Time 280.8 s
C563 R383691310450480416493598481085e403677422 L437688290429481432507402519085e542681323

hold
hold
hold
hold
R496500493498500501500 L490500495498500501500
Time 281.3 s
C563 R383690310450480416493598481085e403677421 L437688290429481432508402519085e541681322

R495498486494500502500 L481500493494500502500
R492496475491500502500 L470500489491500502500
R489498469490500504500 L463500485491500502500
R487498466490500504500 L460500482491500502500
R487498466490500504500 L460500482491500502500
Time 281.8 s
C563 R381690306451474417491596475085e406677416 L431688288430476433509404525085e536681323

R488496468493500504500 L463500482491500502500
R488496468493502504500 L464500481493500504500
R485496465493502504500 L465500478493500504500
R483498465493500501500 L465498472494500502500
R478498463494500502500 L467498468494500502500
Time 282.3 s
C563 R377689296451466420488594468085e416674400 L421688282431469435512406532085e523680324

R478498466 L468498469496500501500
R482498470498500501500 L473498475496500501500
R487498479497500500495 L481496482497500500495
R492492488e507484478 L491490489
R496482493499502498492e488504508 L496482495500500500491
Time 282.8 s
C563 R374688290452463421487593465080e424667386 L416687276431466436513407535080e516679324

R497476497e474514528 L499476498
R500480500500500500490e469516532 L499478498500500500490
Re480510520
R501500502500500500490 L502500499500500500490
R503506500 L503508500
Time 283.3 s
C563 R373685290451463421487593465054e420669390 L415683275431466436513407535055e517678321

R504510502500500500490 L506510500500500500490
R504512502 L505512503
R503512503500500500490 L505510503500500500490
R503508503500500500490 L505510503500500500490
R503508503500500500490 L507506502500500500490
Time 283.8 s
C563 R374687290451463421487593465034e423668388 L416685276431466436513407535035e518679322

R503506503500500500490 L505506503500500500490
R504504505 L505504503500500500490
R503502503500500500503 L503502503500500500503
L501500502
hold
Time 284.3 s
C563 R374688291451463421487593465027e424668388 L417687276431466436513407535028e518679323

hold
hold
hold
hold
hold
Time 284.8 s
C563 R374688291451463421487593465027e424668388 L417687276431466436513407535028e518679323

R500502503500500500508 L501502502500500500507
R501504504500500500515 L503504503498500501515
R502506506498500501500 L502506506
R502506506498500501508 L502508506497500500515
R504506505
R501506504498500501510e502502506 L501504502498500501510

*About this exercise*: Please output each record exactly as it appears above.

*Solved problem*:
Time 280.8 s
C563 R383691310450480416493598481085e403677422 L437688290429481432507402519085e542681323

hold
hold
hold
hold
R496500493498500501500 L490500495498500501500
Time 281.3 s
C563 R383690310450480416493598481085e403677421 L437688290429481432508402519085e541681322

R495498486494500502500 L481500493494500502500
R492496475491500502500 L470500489491500502500
R489498469490500504500 L463500485491500502500
R487498466490500504500 L460500482491500502500
R487498466490500504500 L460500482491500502500
Time 281.8 s
C563 R381690306451474417491596475085e406677416 L431688288430476433509404525085e536681323

R488496468493500504500 L463500482491500502500
R488496468493502504500 L464500481493500504500
R485496465493502504500 L465500478493500504500
R483498465493500501500 L465498472494500502500
R478498463494500502500 L467498468494500502500
Time 282.3 s
C563 R377689296451466420488594468085e416674400 L421688282431469435512406532085e523680324

R478498466 L468498469496500501500
R482498470498500501500 L473498475496500501500
R487498479497500500495 L481496482497500500495
R492492488e507484478 L491490489
R496482493499502498492e488504508 L496482495500500500491
Time 282.8 s
C563 R374688290452463421487593465080e424667386 L416687276431466436513407535080e516679324

R497476497e474514528 L499476498
R500480500500500500490e469516532 L499478498500500500490
Re480510520
R501500502500500500490 L502500499500500500490
R503506500 L503508500
Time 283.3 s
C563 R373685290451463421487593465054e420669390 L415683275431466436513407535055e517678321

R504510502500500500490 L506510500500500500490
R504512502 L505512503
R503512503500500500490 L505510503500500500490
R503508503500500500490 L505510503500500500490
R503508503500500500490 L507506502500500500490
Time 283.8 s
C563 R374687290451463421487593465034e423668388 L416685276431466436513407535035e518679322

R503506503500500500490 L505506503500500500490
R504504505 L505504503500500500490
R503502503500500500503 L503502503500500500503
L501500502
hold
Time 284.3 s
C563 R374688291451463421487593465027e424668388 L417687276431466436513407535028e518679323

hold
hold
hold
hold
hold
Time 284.8 s
C563 R374688291451463421487593465027e424668388 L417687276431466436513407535028e518679323

R500502503500500500508 L501502502500500500507
R501504504500500500515 L503504503498500501515
R502506506498500501500 L502506506
R502506506498500501508 L502508506497500500515
R504506505
R501506504498500501510e502502506 L501504502498500501510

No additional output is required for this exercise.